So the Book of Job has been this long, long theological discussion about whether suffering is necessarily divine punishment, or if it might be either divine punishment or divine warning, or if it might just be something that happens randomly. Job and four of his friends have hashed this question out at great length without really getting anywhere, and when we left off last time I was excited to see that we would now get God's own words on this important question.
God on the Problem of Suffering
God's response, however, is not one either to satisfy those who would seek a relationship of dialogue with the Divine, nor even one that casts any light on the issue. Essentially, it's four chapters of sarcastic questions belittling Job for having thought to speculate on the nature of God.
Where were you when I laid the earth's foundation?It goes on in this vein for four chapters. God describes the various things that he can do and Job can't, and points out that Job is nowhere NEAR as powerful and well-informed as he is. So, God's message on the question of suffering seems to be: "Shut up and stop asking questions."
Tell me, if you understand.
Who marked off its dimensions?
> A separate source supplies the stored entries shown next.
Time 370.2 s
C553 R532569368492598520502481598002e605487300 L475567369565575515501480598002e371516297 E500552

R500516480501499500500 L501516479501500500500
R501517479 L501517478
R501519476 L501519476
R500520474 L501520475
Surely you know! (38:4-5)
The Narrative Conclusion
In Job 42, the storyline picks up where it left off in Job 2. Job apologizes all over himself for his presumption. Then, god tells Job's buddies that they have spoken of him incorrectly, and gives them instructions for making a sacrifice of atonement. To this extent, God seems to indirectly refute the notion that all suffering is divine retribution for sin.
Except, Job said that too at one point (although, see below), and God doesn't assign him any sacrifices. Indeed, God seems to be pouring on the rewards. Job is healed, his family comes around to visit, and in short order he has twice as much livestock as he did before. In the fullness of time, he has another seven sons and another three daughters, and -- this is stressed -- his second set of daughters is even prettier than the first ones were! So, Job's a lucky guy! I guess! And he lives to be really old.
So I looked up Job in Peloubet's Bible Dictionary, copyright 1925, which Mrs.5000 purchased for me last weekend at an estate sale. (Mrs.5000 is freaking awesome.) According to PBD, Job "stands as the greatest poem in the world's great literatures." Hmm. Also, that "it is almost universally agreed that the basis of the Book of Job was an historical fact; that Job was a real man who underwent such severe trials and disasters that they made a lasting impression upon his age...." Hmm. "Every good man's life in the end is a success. With God's children there are no life-tragedies. There are dramas and lyric songs and epics, but no tragedies." Hmm.
So, I turned to the more modern Oxford Companion to the Bible. Here, we learn that Job "is not only a work of intellectual vigor; it is also a literary masterpiece that belongs with the classics of world literature." More usefully, the OCB summarizes some critical scholarship on Job. I am, apparently, not the first to notice that much of what Job says is actually an argument against what otherwise seems to be his main point. Most Job scholars apparently feel that the Book only makes sense with the speeches shuffled somewhat, so that chunks of Job's speeches are reassigned to various of his three buddies. I hope I am not too curmudgeonly to feel that a record of a discussion in which there is literally no way to keep the various lines of argument distinct from each other has some fundamental problems with its cred as a "work of intellectual vigor."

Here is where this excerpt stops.